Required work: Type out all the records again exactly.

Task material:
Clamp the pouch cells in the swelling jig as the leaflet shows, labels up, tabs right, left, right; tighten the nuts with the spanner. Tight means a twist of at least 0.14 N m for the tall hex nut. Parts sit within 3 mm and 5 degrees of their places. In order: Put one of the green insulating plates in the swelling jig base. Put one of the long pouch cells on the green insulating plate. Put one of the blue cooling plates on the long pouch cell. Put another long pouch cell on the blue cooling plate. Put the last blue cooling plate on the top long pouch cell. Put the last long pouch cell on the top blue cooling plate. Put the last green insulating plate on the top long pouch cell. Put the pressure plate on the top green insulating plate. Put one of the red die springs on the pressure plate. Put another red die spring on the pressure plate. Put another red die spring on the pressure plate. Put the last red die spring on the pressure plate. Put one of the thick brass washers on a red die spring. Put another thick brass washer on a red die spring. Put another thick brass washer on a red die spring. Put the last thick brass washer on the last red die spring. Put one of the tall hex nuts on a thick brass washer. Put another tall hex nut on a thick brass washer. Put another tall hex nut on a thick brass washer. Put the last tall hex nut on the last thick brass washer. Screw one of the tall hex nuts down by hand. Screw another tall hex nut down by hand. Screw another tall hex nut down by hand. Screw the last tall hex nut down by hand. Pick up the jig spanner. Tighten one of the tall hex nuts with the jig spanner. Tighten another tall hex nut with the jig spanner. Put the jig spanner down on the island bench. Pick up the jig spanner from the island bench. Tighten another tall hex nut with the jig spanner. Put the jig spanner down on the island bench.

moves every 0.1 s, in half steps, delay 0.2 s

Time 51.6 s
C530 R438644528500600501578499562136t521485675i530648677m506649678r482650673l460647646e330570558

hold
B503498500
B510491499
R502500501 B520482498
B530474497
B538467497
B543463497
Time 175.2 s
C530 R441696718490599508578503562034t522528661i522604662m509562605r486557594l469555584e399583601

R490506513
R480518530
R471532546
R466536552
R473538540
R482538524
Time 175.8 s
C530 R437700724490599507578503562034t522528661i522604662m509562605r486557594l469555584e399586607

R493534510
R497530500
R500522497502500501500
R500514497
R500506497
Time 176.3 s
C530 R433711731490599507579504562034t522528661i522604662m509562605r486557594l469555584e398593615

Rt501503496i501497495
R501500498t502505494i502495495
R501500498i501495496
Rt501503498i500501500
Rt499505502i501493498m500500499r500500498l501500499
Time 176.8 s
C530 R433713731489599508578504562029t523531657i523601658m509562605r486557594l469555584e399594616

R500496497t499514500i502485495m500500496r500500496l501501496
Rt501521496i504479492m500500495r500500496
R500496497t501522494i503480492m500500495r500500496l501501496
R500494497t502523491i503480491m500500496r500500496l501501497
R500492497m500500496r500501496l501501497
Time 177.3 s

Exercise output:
Clamp the pouch cells in the swelling jig as the leaflet shows, labels up, tabs right, left, right; tighten the nuts with the spanner. Tight means a twist of at least 0.14 N m for the tall hex nut. Parts sit within 3 mm and 5 degrees of their places. In order: Put one of the green insulating plates in the swelling jig base. Put one of the long pouch cells on the green insulating plate. Put one of the blue cooling plates on the long pouch cell. Put another long pouch cell on the blue cooling plate. Put the last blue cooling plate on the top long pouch cell. Put the last long pouch cell on the top blue cooling plate. Put the last green insulating plate on the top long pouch cell. Put the pressure plate on the top green insulating plate. Put one of the red die springs on the pressure plate. Put another red die spring on the pressure plate. Put another red die spring on the pressure plate. Put the last red die spring on the pressure plate. Put one of the thick brass washers on a red die spring. Put another thick brass washer on a red die spring. Put another thick brass washer on a red die spring. Put the last thick brass washer on the last red die spring. Put one of the tall hex nuts on a thick brass washer. Put another tall hex nut on a thick brass washer. Put another tall hex nut on a thick brass washer. Put the last tall hex nut on the last thick brass washer. Screw one of the tall hex nuts down by hand. Screw another tall hex nut down by hand. Screw another tall hex nut down by hand. Screw the last tall hex nut down by hand. Pick up the jig spanner. Tighten one of the tall hex nuts with the jig spanner. Tighten another tall hex nut with the jig spanner. Put the jig spanner down on the island bench. Pick up the jig spanner from the island bench. Tighten another tall hex nut with the jig spanner. Put the jig spanner down on the island bench.

moves every 0.1 s, in half steps, delay 0.2 s

Time 51.6 s
C530 R438644528500600501578499562136t521485675i530648677m506649678r482650673l460647646e330570558

hold
B503498500
B510491499
R502500501 B520482498
B530474497
B538467497
B543463497
Time 175.2 s
C530 R441696718490599508578503562034t522528661i522604662m509562605r486557594l469555584e399583601

R490506513
R480518530
R471532546
R466536552
R473538540
R482538524
Time 175.8 s
C530 R437700724490599507578503562034t522528661i522604662m509562605r486557594l469555584e399586607

R493534510
R497530500
R500522497502500501500
R500514497
R500506497
Time 176.3 s
C530 R433711731490599507579504562034t522528661i522604662m509562605r486557594l469555584e398593615

Rt501503496i501497495
R501500498t502505494i502495495
R501500498i501495496
Rt501503498i500501500
Rt499505502i501493498m500500499r500500498l501500499
Time 176.8 s
C530 R433713731489599508578504562029t523531657i523601658m509562605r486557594l469555584e399594616

R500496497t499514500i502485495m500500496r500500496l501501496
Rt501521496i504479492m500500495r500500496
R500496497t501522494i503480492m500500495r500500496l501501496
R500494497t502523491i503480491m500500496r500500496l501501497
R500492497m500500496r500501496l501501497
Time 177.3 s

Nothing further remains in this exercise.